Friday, 5 April 2019

The Naked Island (1960)


☆ ☆ ☆ ☆


The Naked Island (1960) – K. Shindô

Wordless but not silent, Kaneto Shindô’s The Naked Island (Hadaka no shima) feels almost like ethnography as it details the (hard) lives of a family of four who live on a small rocky island in the Seto Inland Sea of Southern Japan.  They carry fresh water in large wooden buckets from another island (paddling across the sea in a wooden boat) just to irrigate their crops, which seem to be dying of heatstroke on the exposed cliff face.  No one speaks, they just work; the husband tends to the field while the wife carries the water and the children help to prepare meals (when they are not being ferried to school by the mother).  They take turns having a bath in an old oil drum.
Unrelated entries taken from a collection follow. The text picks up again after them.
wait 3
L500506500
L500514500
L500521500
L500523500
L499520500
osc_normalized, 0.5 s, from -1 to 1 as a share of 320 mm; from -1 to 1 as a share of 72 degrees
There is an almost tactile sensuality to the widescreen images – and the Foley artists seem to be working overtime!  Indeed, it slowly becomes apparent that the sounds have been consciously selected, along with the jaunty (almost Tati-like) musical theme which changes its pace and mood along with the events portrayed.  When the two sons manage to catch a fish, the family heads to the nearest town (jarringly this is a modern film, taking place in 1960 or thereabouts) for an evening out (restaurant, cable car up a mountain). A late tragedy darkens the film’s tone dramatically, almost turning it to horror (a nod toward this director’s later masterworks in that genre: Onibaba, 1964, and Kuroneko, 1968).  Stoically (except for a brief release of tension and pain), the family continues their daily routine (wordlessly).  The result is hypnotic and beautiful, but perplexing in its intentions. Why the constraint of wordlessness? Is this hard, almost Sisyphean life, a metaphor for another fruitless challenge?  Regardless, it works as a pseudo-documentary of a place and lifestyle you’ve never seen before.